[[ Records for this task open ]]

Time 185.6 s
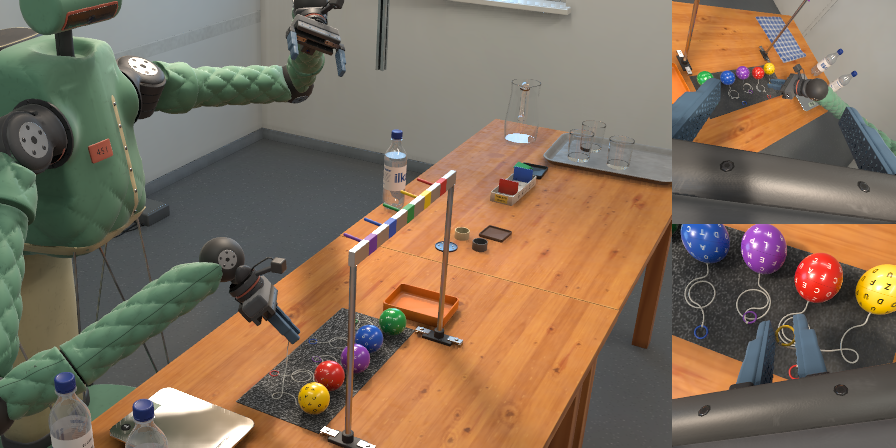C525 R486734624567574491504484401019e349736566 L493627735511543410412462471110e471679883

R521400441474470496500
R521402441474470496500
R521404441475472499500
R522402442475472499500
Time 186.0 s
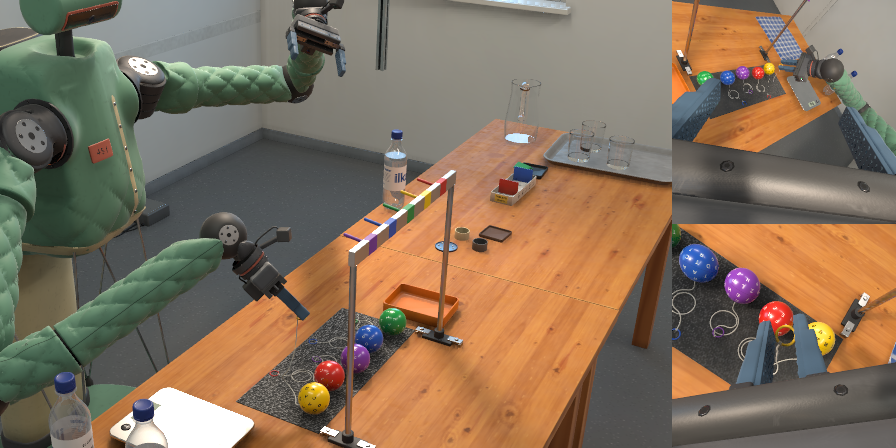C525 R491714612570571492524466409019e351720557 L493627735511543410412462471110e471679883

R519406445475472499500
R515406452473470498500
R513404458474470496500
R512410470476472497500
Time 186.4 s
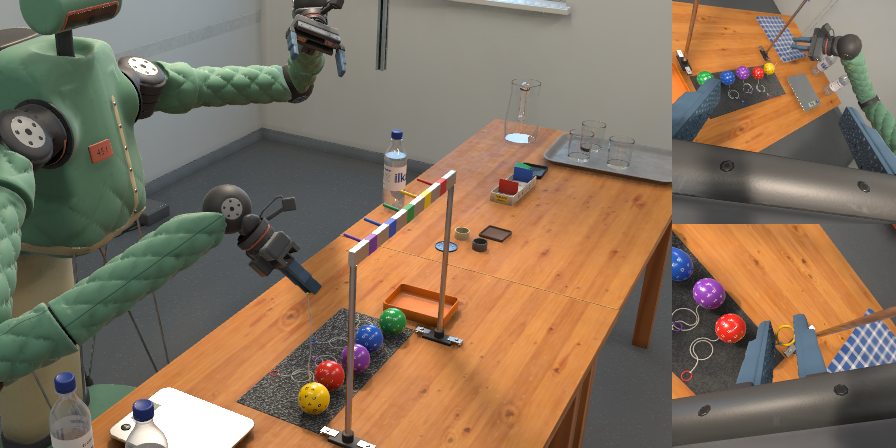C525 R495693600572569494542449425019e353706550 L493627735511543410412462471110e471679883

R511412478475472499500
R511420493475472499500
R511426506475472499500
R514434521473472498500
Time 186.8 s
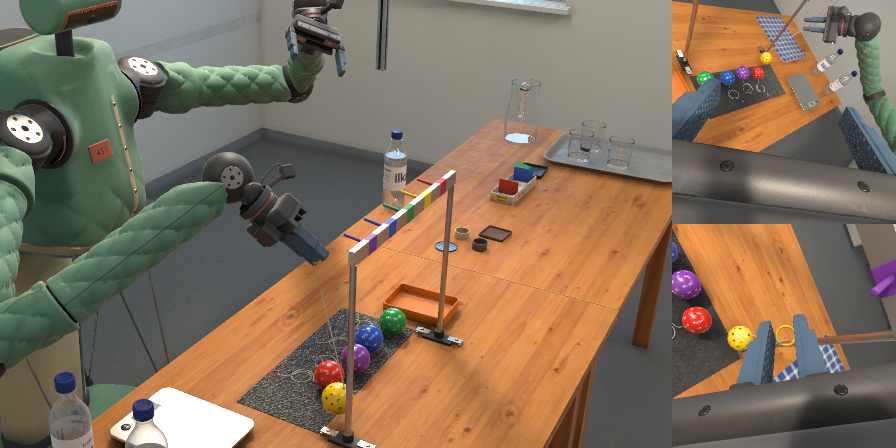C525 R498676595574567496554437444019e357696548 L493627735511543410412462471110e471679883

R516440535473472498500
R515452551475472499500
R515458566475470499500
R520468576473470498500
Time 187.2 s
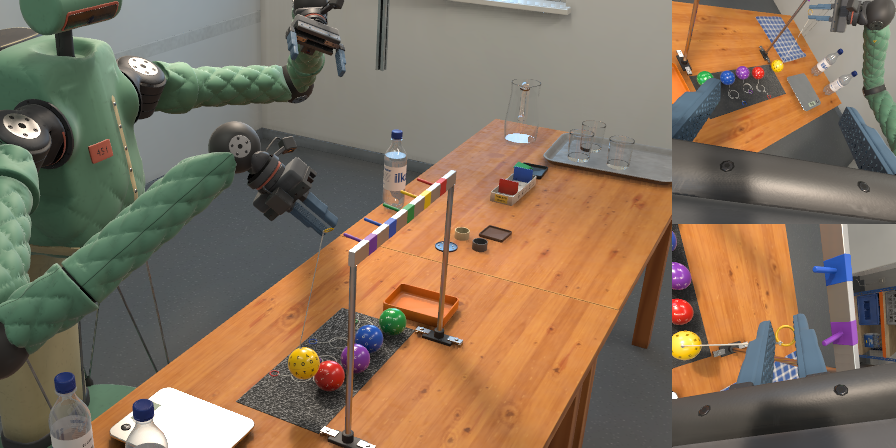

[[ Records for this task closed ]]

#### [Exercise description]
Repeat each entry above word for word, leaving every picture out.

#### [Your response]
Time 185.6 s
C525 R486734624567574491504484401019e349736566 L493627735511543410412462471110e471679883

R521400441474470496500
R521402441474470496500
R521404441475472499500
R522402442475472499500
Time 186.0 s
C525 R491714612570571492524466409019e351720557 L493627735511543410412462471110e471679883

R519406445475472499500
R515406452473470498500
R513404458474470496500
R512410470476472497500
Time 186.4 s
C525 R495693600572569494542449425019e353706550 L493627735511543410412462471110e471679883

R511412478475472499500
R511420493475472499500
R511426506475472499500
R514434521473472498500
Time 186.8 s
C525 R498676595574567496554437444019e357696548 L493627735511543410412462471110e471679883

R516440535473472498500
R515452551475472499500
R515458566475470499500
R520468576473470498500
Time 187.2 s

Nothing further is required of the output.